I'm just not really attached to the general frame here. I don't identify much with "human values" in the abstract as opposed to other salient characteristics of intelligent beings. I think standard EA framing around "humans" is simply bad in an important way relevant to these arguments (and this includes most attempts I've seen to broaden the standard arguments to remove references to humans). Even when an EA insists their concern isn't about the human species per se I typically end up disagreeing on some other fundamental point here that seems like roughly the same thing I'm pointing at. Unfortunately, I consistently have trouble conveying this point to people, so I'm not likely to be understood here unless I give a very thorough argument.
I suspect it's a bit like the arguments vegans have with non-vegans about whether animals are OK to eat because they're "not human". There's a conceptual leap from "I care a lot about humans" to "I don't necessarily care a lot about the human species boundary" that people don't reliably find intuitive except perhaps after a lot of reflection. Most ordinary instances of arguments between vegans and non-vegans are not going to lead to people successfully crossing this conceptual gap. It's just a counterintuitive concept for most people.

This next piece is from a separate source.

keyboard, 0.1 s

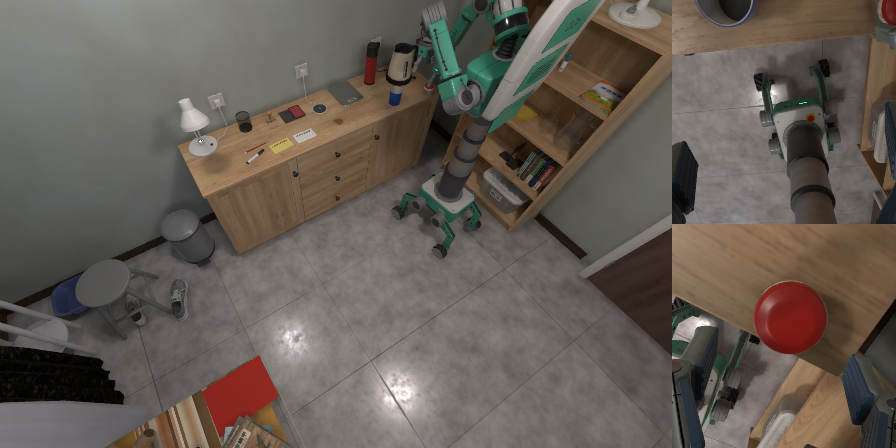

Perhaps as a brief example to help illustrate my point, it seems very plausible to me that I would identify more strongly with a smart behavioral LLM clone of me trained on my personal data compared to how much I'd identify with the human species. This includes imperfections in the behavioral clone arising from failures to perfectly generalize from my data (though excluding extreme cases like the entity not generalizing any significant behavioral properties at all). Even if this clone were not aligned with humanity in the strong sense often meant by EAs, I would not obviously consider it bad to give this behavioral clone power, even at the expense of empowering "real humans".
On top of all of this, I think I disagree with your argument about discount rates, since I think you're ignoring the case for high discount rates based on epistemic uncertainty, rather than pure time preferences.